C’è la storia di un ragazzo adottato, forte a pallone.
C’è la storia di come lo abbiano preso al Milan, abbia conosciuto i più grandi, abbia deciso di continuare a studiare.
C’è la storia di un ragazzo che tre anni fa ha messo per iscritto quello che provano, scrivono e raccontano tantissimi ragazzi neri.
C’è la storia che un ragazzo si è ucciso.
C’è suo padre che dice che non c’è relazione tra il suo suicidio e le cose che scrisse.
Sono tutte storie: belle, importanti, o terribili.
Nel volerle mettere in un unico pastone retorico e confuso, nel dare valore a una di loro soltanto quando accade l’altra, nell’uso dei dolori dei giovani come una via di mezzo tra un caso da entomologi e un format da serie tv, nell’accantonare ogni riflessione sulla complessità e oscurità delle cose, nel nascondere ogni confronto con se stessi e con il proprio ruolo sotto l’alibi e il tappeto di una propria malintesa missione* (“le notizie si danno”), c’è un pezzo del disastro di parte della “grande” informazione italiana: e sui social network e nelle case se ne sono accorte, con rammarico e imbarazzo e con nessun compiacimento, tantissime persone. Preferivano non accorgersene.

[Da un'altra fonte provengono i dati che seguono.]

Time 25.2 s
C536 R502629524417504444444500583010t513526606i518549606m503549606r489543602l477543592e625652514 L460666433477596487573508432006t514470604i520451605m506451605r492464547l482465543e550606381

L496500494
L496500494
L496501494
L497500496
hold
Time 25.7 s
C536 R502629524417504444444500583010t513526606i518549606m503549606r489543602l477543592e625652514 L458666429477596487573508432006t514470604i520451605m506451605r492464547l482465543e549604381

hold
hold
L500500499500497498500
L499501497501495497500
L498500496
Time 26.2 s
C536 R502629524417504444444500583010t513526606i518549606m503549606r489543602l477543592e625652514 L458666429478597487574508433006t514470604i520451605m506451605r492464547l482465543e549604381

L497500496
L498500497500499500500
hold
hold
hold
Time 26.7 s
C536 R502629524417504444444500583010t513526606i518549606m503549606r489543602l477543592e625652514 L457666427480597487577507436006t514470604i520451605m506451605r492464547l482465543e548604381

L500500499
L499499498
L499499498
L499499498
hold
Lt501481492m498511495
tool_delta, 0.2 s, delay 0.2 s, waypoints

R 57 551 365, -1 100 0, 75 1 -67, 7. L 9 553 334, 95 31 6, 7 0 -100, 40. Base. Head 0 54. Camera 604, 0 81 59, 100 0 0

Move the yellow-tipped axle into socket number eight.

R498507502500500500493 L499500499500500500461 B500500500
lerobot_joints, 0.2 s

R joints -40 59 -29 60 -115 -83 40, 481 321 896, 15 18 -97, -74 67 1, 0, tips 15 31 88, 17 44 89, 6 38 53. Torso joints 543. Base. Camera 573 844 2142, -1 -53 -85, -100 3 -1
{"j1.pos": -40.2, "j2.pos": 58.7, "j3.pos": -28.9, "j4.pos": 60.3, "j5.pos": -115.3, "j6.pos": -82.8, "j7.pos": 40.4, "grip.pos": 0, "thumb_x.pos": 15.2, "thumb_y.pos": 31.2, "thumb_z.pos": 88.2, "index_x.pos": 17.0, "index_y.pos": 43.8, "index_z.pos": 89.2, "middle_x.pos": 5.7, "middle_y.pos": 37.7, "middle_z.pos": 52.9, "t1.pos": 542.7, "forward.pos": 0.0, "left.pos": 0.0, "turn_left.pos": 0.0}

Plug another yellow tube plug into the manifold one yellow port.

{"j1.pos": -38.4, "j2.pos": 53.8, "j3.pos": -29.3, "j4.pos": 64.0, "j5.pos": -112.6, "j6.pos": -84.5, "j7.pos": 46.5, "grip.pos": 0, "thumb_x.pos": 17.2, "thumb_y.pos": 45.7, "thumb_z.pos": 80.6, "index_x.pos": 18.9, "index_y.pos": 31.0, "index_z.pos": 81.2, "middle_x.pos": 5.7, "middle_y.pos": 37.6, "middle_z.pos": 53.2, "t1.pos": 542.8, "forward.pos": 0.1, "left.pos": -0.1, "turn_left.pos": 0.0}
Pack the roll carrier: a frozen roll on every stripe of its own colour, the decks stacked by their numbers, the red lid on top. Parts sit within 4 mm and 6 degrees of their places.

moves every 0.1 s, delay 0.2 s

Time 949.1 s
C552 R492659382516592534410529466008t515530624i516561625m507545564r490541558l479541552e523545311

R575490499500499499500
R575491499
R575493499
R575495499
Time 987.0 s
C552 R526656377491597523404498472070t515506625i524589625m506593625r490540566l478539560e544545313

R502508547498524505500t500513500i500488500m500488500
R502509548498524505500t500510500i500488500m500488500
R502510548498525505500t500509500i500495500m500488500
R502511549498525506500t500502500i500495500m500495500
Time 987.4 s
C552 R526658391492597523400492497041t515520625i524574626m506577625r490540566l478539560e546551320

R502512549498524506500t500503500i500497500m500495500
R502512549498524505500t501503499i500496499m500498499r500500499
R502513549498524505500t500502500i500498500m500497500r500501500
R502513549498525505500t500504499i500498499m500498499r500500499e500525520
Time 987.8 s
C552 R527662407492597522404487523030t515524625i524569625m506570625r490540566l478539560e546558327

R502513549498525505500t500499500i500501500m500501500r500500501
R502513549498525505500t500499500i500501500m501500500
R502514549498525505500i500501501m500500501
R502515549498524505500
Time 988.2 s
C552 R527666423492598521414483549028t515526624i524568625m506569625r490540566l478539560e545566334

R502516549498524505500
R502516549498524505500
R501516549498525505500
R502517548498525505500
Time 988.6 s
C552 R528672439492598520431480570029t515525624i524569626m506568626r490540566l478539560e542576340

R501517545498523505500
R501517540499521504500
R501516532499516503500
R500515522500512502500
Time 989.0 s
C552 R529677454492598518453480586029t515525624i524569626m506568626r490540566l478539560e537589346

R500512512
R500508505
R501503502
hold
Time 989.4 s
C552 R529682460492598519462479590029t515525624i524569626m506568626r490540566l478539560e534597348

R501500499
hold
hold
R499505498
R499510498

*cercando di descrivere quest’idea di sé che motiva e legittima quello che molti responsabili del giornalismo italiano – direttori, vicedirettori, caporedattori, scuole – diffondono e tramandano, mi sono accorto che è un’idea che somiglia alla definizione dei più diversi integralismi fanatici.
Convincersi che una propria missione suprema di cui ci si è autoinvestiti e nominati devoti tutori, giustifichi e legittimi ogni scelta che promuove una maggiore visibilità della missione, a costo di farne pagare il prezzo a vittime innocenti sul cammino.